The Pesquet’s parrot is a large parrot with a total length of approximately 46 cm (18 in) and a weight of 680–800 g (24–28 oz). Its plumage is black, with greyish scaling to the chest, and a red belly, uppertail coverts and wing-panels. The adult male has a red spot behind the eye, which is not seen in the adult female. Compared to most other parrots it appears unusually small-headed, in part due to the bare black facial skin and the relatively long, hooked bill.
The Pesquet’s parrot is considered a highly specialized frugivore, which feeds almost entirely on a few species of figs. Flowers and nectar have also been reported. Researchers believe that the bare part of the head is an adaptation which developed to avoid feather-matting from sticky fruits. Little is known about its breeding habits in the wild.
New Guinea is a large island separated by a shallow sea from the rest of the Australian continent.
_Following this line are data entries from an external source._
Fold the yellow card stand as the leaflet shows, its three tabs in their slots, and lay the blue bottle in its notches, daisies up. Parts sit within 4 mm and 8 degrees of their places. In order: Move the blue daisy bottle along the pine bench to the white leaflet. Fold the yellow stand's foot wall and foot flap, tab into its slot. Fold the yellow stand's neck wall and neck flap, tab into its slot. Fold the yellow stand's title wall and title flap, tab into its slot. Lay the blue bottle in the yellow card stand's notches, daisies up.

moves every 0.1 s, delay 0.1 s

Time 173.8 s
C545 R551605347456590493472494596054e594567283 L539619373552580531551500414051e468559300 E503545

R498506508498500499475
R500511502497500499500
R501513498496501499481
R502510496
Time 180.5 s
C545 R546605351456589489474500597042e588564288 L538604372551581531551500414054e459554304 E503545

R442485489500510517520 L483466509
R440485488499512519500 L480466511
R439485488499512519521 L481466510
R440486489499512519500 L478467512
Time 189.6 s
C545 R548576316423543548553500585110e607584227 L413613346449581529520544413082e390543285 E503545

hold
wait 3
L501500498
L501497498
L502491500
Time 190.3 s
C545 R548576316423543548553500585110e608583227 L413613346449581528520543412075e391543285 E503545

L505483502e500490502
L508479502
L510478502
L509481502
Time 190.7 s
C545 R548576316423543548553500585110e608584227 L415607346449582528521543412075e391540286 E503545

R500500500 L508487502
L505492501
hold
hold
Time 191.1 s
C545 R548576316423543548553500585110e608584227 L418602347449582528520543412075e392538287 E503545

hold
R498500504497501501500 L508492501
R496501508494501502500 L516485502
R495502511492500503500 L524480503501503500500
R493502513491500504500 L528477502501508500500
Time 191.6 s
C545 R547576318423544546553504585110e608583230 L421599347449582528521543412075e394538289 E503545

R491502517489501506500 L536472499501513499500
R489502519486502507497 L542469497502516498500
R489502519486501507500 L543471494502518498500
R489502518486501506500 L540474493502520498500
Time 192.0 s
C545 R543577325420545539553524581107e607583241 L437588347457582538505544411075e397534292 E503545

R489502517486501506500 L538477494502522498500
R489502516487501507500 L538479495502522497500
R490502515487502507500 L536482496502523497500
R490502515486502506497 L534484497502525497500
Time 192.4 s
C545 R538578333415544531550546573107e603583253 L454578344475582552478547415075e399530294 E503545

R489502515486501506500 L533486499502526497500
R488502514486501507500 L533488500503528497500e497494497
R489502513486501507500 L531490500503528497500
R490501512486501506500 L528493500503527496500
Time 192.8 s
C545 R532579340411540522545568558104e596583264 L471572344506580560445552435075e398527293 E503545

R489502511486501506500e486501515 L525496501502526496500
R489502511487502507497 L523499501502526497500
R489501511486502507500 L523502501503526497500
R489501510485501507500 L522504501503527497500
It is the world’s second-largest island, after Greenland, covering a land area of 785,753 km2 (303,381 sq mi), and the largest wholly or partly within the Southern Hemisphere and Oceania.
New Guinea has an immense biodiversity, containing between 5 and 10 percent of the total species on the planet. This percentage is about the same amount as that found in the United States or Australia. A high percentage of New Guinea’s species are endemic, and thousands are still unknown to science: probably well over 200,000 species of insect, between 11,000 and 20,000 plant species, and over 650 resident bird species.
In the period from 1998 to 2008, conservationists identified 1,060 new species in New Guinea, including 218 plants, 43 reptiles, 12 mammals, 580 invertebrates, 134 amphibians, 2 birds and 71 fish. New Guinea has 578 species of breeding birds, of which 324 species are endemic.